Richard Roberts, a member of the Securities and Exchange Commission, believes the integrity of the municipal bond market needs strengthening, and he wants to step up regulation of bond rating services. It's a bad idea.

From our perspective, we want to keep the nationally recognized statistical rating organizations as free from government supervision as possible. The securities marketplace must determine whether the rating agencies' opinions are worth anything, not the federal bureaucracy.

Fortunately, there are wiser heads on the commission. Chairman Richard Breeden suggested recently that the agency adhere to the maxim, "If it ain't broke, don't fix it." When something seems to be working as well as the rating agencies seem to be working, he said, "We ought not start getting pointy-headed bureaucrats trying to tell them how to do it when they've already figured out how to do it and they're doing just fine."

Commissioner J. Carter Beese agreed. "I don't see a demonstrated need at this time for increased regulation in the area of NRSROs," he said at a meeting of the commission last month. "I have had 14 years of direct experience in the market. I relied heavily on those agencies, and I think they have served the market quite well."

Back in April when he spoke at a Public Securities Association seminar, Mr.
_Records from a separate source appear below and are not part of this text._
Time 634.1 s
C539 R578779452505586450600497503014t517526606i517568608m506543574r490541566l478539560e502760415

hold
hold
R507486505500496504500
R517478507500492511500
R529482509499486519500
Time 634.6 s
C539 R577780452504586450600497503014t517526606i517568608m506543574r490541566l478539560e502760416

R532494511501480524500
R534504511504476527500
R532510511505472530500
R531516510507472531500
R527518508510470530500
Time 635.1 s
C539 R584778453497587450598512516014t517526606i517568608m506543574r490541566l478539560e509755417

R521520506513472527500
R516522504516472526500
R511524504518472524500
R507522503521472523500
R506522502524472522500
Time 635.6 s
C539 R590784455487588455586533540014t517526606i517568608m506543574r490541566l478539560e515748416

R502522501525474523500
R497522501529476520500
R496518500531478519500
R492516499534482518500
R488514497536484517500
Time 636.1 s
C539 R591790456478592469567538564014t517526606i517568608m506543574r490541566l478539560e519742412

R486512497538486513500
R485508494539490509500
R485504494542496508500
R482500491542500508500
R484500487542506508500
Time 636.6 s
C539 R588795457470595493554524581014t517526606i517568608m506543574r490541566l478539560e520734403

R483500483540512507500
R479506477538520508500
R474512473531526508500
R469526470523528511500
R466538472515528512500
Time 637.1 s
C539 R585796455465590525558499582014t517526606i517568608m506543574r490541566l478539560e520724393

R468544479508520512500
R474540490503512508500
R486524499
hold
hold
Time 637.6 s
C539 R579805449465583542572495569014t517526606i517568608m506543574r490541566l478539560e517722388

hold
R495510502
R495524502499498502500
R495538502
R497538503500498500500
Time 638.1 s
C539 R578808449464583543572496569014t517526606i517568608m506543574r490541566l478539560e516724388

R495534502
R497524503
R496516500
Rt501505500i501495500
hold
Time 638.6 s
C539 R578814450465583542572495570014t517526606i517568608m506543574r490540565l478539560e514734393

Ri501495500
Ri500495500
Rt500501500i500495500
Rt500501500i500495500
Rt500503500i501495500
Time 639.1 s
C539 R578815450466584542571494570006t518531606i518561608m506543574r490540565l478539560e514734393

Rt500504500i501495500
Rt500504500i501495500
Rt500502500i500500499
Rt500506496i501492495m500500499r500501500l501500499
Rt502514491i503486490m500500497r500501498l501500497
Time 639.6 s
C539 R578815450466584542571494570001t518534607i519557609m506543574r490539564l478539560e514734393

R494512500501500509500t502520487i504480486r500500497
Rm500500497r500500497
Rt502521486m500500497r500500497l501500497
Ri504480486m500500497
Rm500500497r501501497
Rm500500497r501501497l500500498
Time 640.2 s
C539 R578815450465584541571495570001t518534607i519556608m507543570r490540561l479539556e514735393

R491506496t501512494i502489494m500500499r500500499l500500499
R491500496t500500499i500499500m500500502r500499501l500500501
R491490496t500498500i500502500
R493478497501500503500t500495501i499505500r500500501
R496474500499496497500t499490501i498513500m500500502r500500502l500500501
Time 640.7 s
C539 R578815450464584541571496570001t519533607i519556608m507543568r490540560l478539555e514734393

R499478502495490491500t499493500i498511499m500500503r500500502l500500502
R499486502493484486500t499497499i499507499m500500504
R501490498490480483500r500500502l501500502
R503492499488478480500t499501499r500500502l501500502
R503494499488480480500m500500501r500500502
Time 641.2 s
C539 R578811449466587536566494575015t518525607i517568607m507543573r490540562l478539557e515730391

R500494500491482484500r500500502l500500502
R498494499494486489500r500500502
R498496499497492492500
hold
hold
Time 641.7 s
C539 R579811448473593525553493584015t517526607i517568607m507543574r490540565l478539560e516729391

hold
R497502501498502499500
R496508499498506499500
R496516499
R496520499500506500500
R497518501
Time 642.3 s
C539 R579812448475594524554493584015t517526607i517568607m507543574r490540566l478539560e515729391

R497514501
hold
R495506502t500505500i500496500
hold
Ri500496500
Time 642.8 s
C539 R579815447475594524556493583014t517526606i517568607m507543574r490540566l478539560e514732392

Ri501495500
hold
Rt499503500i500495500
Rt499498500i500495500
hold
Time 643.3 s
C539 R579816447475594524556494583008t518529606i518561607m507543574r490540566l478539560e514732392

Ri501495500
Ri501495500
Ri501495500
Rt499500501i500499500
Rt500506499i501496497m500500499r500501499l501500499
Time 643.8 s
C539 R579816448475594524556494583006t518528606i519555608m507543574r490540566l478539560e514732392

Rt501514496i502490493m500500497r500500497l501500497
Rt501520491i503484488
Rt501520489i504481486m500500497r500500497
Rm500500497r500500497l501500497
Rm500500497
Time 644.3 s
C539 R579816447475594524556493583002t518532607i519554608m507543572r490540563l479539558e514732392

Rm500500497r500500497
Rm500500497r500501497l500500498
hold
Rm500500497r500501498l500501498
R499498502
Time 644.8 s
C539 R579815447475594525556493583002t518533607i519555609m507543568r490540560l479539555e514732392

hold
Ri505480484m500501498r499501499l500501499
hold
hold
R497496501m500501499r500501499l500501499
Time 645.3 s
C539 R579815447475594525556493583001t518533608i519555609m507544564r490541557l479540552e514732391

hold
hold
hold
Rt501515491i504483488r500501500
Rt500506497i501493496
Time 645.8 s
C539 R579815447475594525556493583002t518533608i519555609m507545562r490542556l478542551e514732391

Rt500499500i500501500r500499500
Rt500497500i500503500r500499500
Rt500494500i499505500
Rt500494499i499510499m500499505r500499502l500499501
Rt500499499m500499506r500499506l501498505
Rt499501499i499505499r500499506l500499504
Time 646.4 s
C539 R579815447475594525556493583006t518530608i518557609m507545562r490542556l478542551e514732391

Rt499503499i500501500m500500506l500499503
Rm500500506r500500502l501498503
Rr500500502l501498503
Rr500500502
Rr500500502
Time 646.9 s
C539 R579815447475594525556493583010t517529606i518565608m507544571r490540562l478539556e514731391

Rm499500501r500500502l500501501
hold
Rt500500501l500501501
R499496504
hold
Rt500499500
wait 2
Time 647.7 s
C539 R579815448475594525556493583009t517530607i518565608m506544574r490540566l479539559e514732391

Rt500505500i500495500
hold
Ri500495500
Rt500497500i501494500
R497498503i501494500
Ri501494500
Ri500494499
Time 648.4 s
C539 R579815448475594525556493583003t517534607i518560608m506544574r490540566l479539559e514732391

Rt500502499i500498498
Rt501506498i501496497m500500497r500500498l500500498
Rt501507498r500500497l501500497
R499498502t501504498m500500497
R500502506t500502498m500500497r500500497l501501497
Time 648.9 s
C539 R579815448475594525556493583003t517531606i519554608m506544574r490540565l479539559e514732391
Roberts called for increased regulation of rating agencies, and he tackled the subject again at a gathering of the Bond Club of Virginia on June 13. "Rating agencies remain the only participants in the securities market to be largely unregulated," he complained in a sort of regulator's lament, but he didn't cite abuses and he didn't spell out specific rules he thought were needed.

Mr. Roberts is concerned about protecting retail investors from "inappropriate" purchases of high-risk municipal bonds, and he wants bond dealers who recommend muni junk bonds to sell them only to "suitable" investors and to put it in writing.

Which brings him to the rating agencies: "I preliminarily believe that ratings may provide the best way to identify securities likely to raise investor protection concerns," he told the Virginia Bond Club, adding, "I am sensitive to the difficulties in linking regulatory requirements to such ratings in the absence of clearly defined criteria for qualification as an NRSRO.

If the right steps are taken, fewer bonds sold by shaky nursing homes or raw-land developers will be fobbed off on gullible widows, his argument goes. But that's not the answer. Just apply the suitability rules now on the books -- and leave the raters alone.